È un fotogramma scenografico, unico nel suo genere, pieno di suggestioni. E forse perché Anghiari è, in modo indissolubile, legata proprio a quella famosa battaglia che segnò il declino delle brame di conquista nel sud del Ducato milanese, l’aspettativa che avevo prima di visitare il Museo della Battaglia era molto alta.
Immaginavo spiegazioni storiche calate diffusamente del contesto dell’epoca, la descrizione approfondita dei personaggi che si stavano contendendo il potere sul territorio, la spiegazione didascalica delle armi bianche usate nello scontro e delle relative divise indossate; ingenuamente pensavo persino alla esposizione, in teche luccicanti e super protette, dei reperti trovati, scavando, sul luogo di battaglia.
Solo l’ultima sala (che sarebbe meglio chiamare saletta) è dedicata alla battaglia. C’è un plastico di dimensioni modeste con spiegazioni superficiali sulle varie fasi della battaglia mentre ai muri giganteggiano cartelloni con spiegazioni sulla nomenclatura delle parti di un’armatura o sulle compagnia di ventura che è niente di più di quanto si è letto e riletto sui libri scolastici delle scuole medie.
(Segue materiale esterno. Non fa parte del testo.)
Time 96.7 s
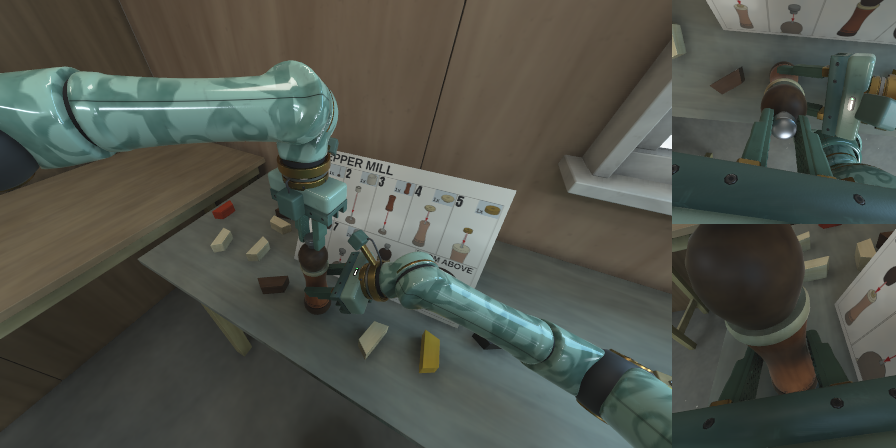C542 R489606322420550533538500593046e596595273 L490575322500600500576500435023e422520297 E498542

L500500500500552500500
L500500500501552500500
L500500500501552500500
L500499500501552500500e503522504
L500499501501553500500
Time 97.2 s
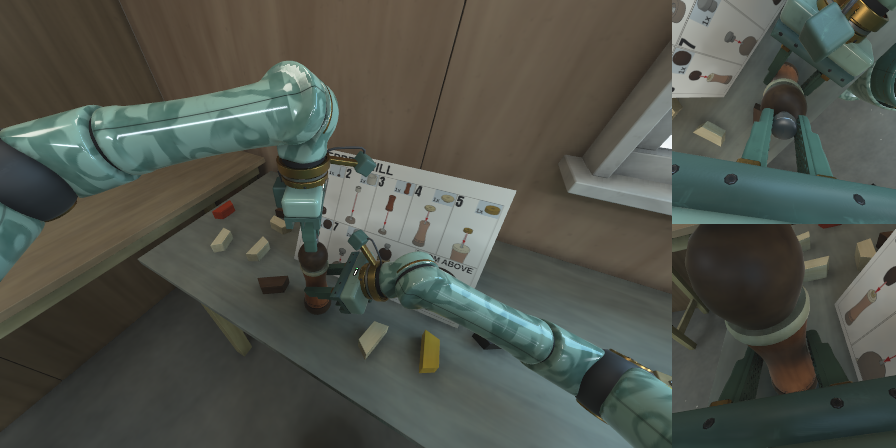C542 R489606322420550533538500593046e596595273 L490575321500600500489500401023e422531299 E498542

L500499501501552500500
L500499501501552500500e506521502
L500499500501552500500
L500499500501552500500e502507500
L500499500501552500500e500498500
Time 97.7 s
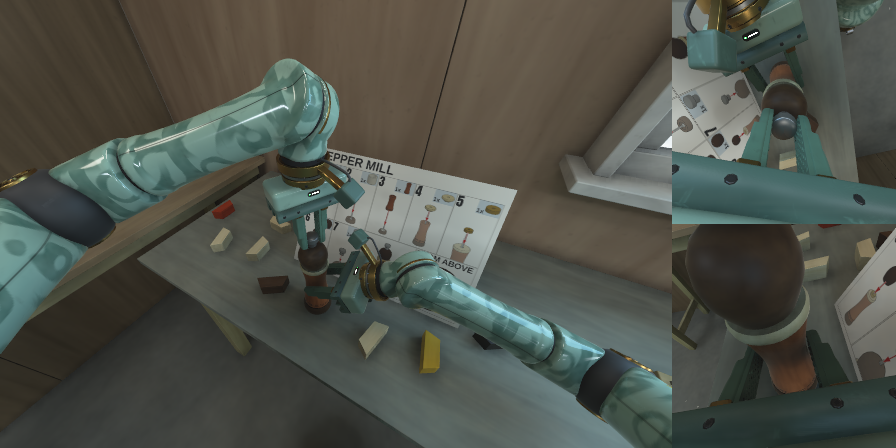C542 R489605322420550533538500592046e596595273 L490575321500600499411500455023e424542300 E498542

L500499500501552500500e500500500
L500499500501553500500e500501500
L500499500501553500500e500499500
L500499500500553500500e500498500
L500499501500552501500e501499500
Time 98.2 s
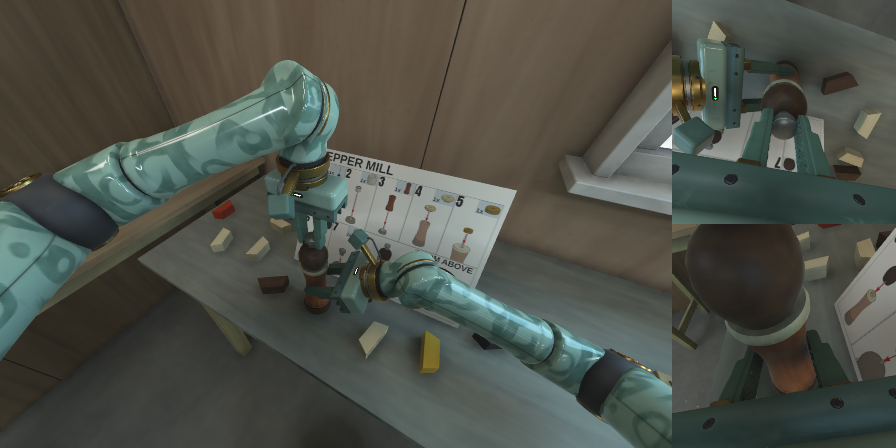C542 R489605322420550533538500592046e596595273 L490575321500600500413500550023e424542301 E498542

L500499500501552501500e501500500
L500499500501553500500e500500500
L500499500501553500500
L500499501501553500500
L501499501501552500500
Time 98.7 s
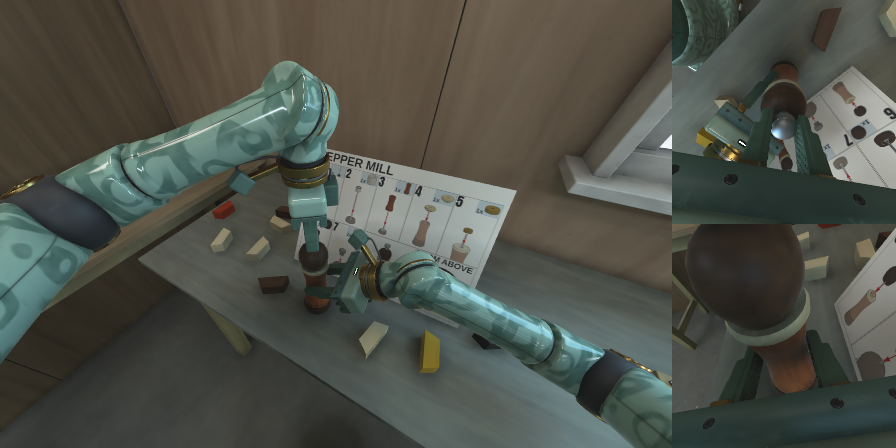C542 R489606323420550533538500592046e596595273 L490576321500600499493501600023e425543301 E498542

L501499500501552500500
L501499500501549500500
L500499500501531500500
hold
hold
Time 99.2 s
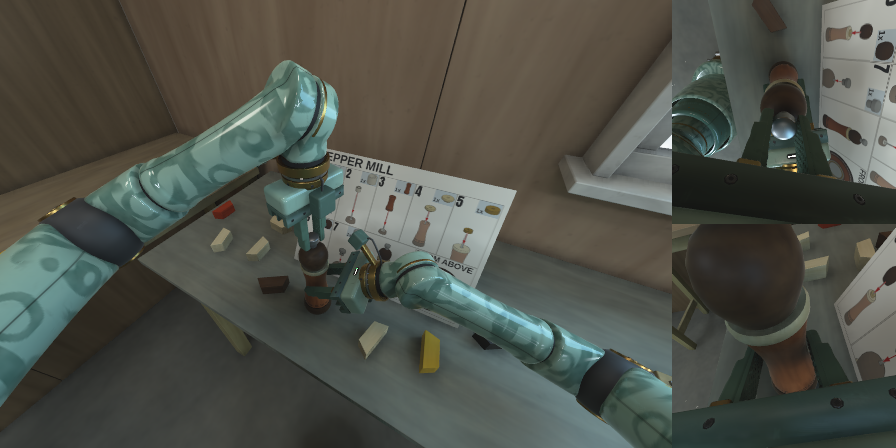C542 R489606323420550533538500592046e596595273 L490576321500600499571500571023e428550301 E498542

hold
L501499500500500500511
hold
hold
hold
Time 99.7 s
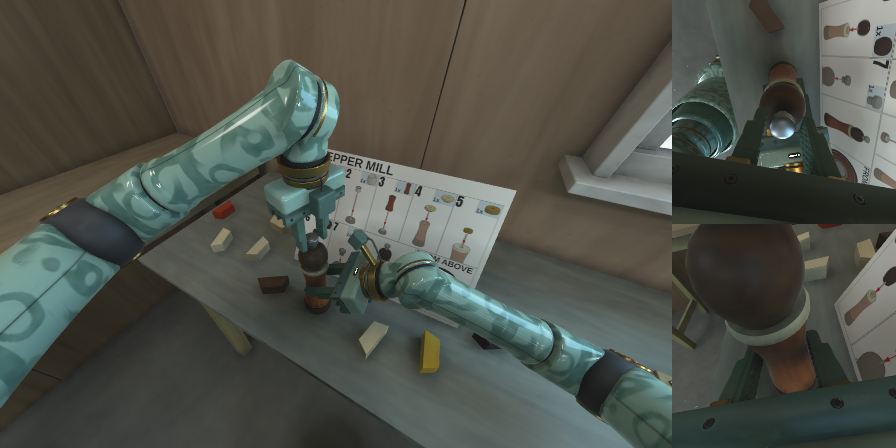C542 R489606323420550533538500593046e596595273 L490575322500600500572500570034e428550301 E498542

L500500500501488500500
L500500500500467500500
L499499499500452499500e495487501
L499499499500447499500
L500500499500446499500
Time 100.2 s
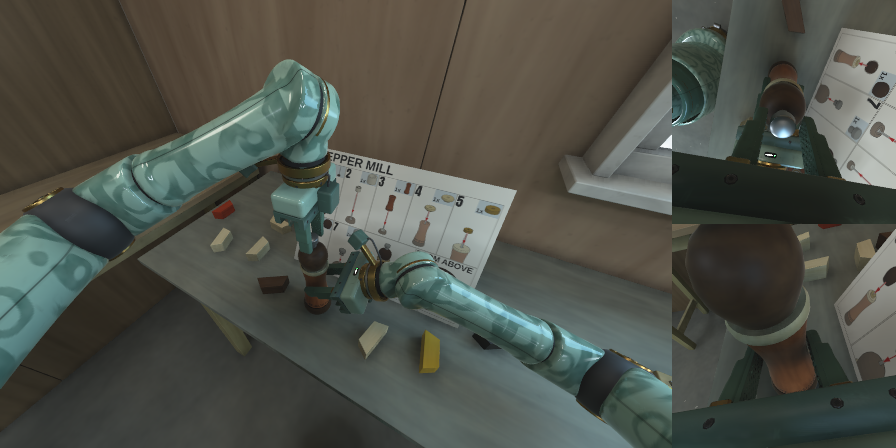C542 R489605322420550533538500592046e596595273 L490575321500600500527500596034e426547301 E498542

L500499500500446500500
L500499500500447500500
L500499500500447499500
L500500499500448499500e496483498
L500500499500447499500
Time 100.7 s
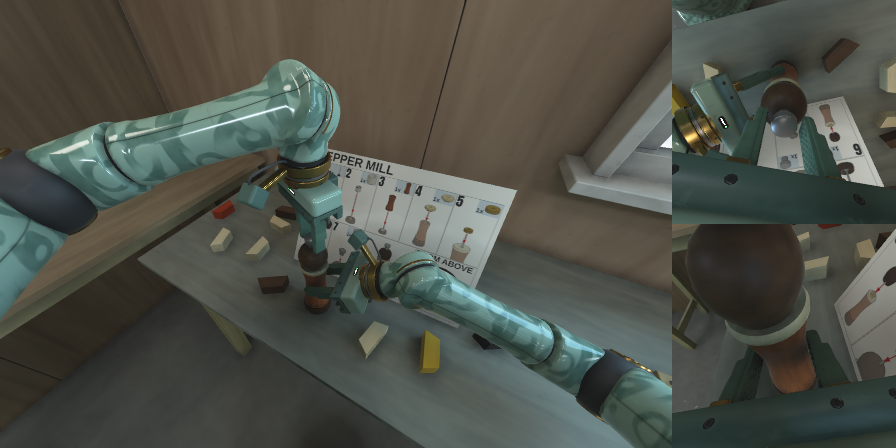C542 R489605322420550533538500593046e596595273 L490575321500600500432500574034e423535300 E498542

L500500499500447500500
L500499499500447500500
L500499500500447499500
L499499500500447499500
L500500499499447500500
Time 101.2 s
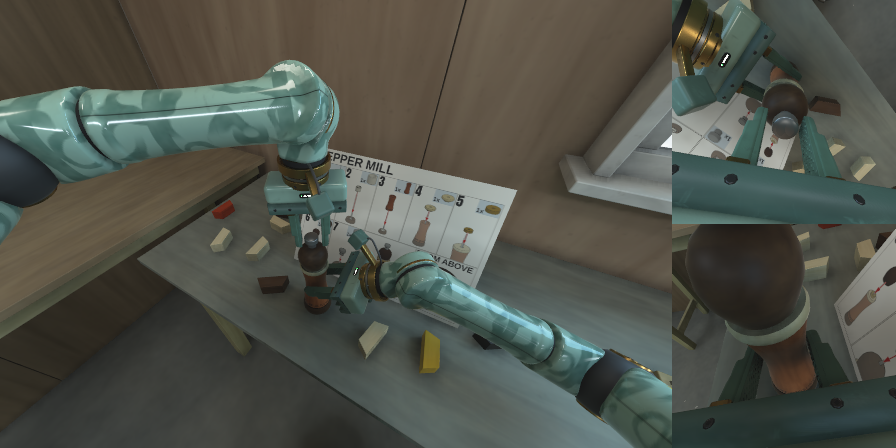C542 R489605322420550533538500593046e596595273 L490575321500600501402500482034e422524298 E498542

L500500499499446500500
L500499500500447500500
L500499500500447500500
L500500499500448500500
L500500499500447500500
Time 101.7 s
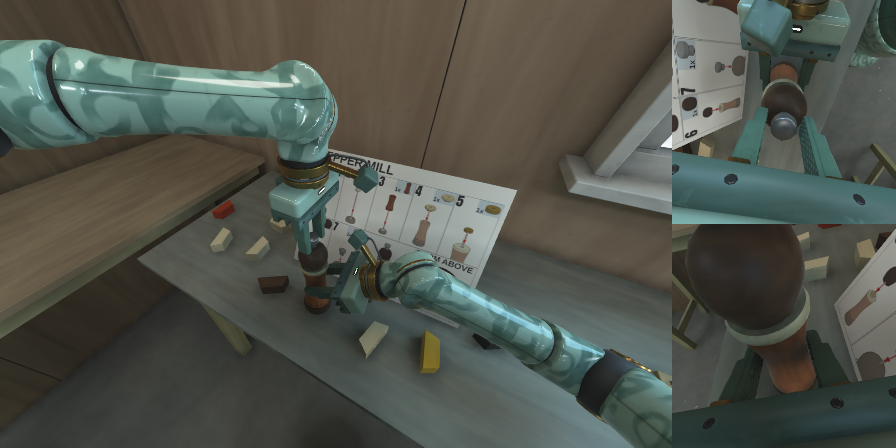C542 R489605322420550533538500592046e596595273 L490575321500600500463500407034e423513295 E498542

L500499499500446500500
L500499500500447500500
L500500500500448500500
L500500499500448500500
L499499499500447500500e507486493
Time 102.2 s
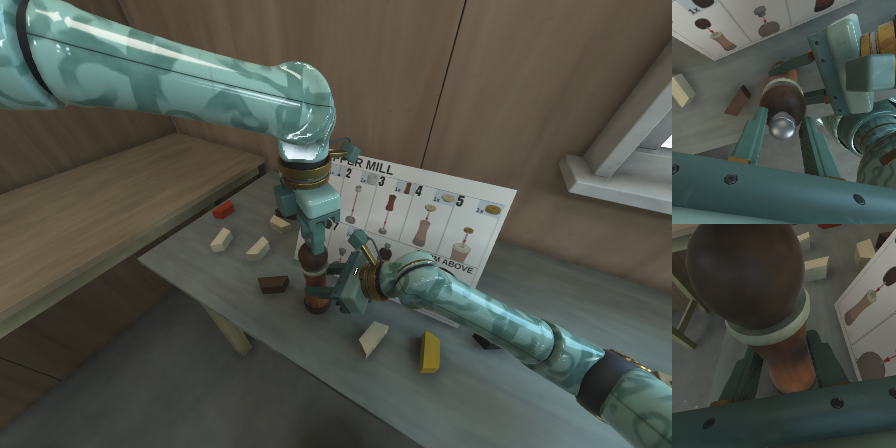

La delusione quindi (ma è solo la mia opinione) è molto forte e ci si sente anche presi un po’ in giro visto che il museo è intitolato alla sola battaglia. Per fortuna il prezzo è contenuto.
Per il resto è bello perdersi nelle viuzze ben tenute e vive del paese, dando un’occhiata ai Palazzi nobili come il Palazzo Taglieschi e agli scorci medioevali tra le case (vedi foto sopra).
Pranzo al ristorante Feudo del Vicario. Una cucina prelibata attenta al prodotto e alla sua trasformazione con un servizio gentile e sollecito in un ambiente caratteristico e ben curato.
Quanto ai piatti, io ho preso un antipasto superlativo (in Toscana è tanto di default quanto trascurato) con, tra l’altro, un prosciutto cotto profumato e dal sapore intenso con contorno, tra l’altro, di carciofini sott’olio di prim’ordine; poi squisite gemme di chianina (raviolini dalla foggia particolare ripieni di prosciutto crudo) una tagliata di manzo di gran qualità e una panna cotta alla cannella e caramello del chianti davvero notevole. Devo dire, in tutta sincerità, che il pranzo varrebbe già di per sé il viaggio; e dire che io sono molto tignoso in fatto di cucina.
Una visita apposita non può mancare a Monterchi per la Madonna del Parto di Piero della Francesca. La cartellonistica per arrivarci è scarna e si finisce per fare tutto il giro del paesino prima di trovare il relativo edificio. Le informazioni fornite dal gestore sono esaustive anche se solo in italiano (tanto in Italia gli stranieri non vengono) anche in relazione all’affresco (della Madonna del Latte) trovato sotto quello della Madonna del Parto quando lo staccarono dalla chiesa di Santa Maria in Momentana ove su dipinto.
Il capolavoro della Madonna del Parto riempie però gli occhi e lascia senza fiato, neutralizzando così la stanza disadorna e spoglia dove è stata collocata.
Particolarmente interessante è invece il Museo delle Bilance, poco lontano. È un viaggio sia nel tempo che nei più disparati mestieri (compreso quello del daziere e dell’allevatore di bachi da seta, nella foto qui a lato la bilancia usata per pesare, appunto, i bachi); sono raccolte con ordine bilance di tutti i tipi, stadère e bàscule da quelle più piccole, da viaggio, a quelle da pesa pubblica.
Si respira storia autentica, con molte spiegazioni e fotografie. Un museo molto ben fatto e meglio tenuto. Merita.